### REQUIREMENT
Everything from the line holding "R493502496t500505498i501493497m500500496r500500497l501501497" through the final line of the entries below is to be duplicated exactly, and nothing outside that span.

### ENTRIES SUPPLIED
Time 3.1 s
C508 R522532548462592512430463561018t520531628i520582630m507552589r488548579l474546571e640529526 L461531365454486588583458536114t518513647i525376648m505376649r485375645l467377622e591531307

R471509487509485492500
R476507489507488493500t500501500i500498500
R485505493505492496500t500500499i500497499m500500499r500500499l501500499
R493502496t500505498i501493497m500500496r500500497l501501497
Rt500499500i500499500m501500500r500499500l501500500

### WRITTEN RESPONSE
R493502496t500505498i501493497m500500496r500500497l501501497
Rt500499500i500499500m501500500r500499500l501500500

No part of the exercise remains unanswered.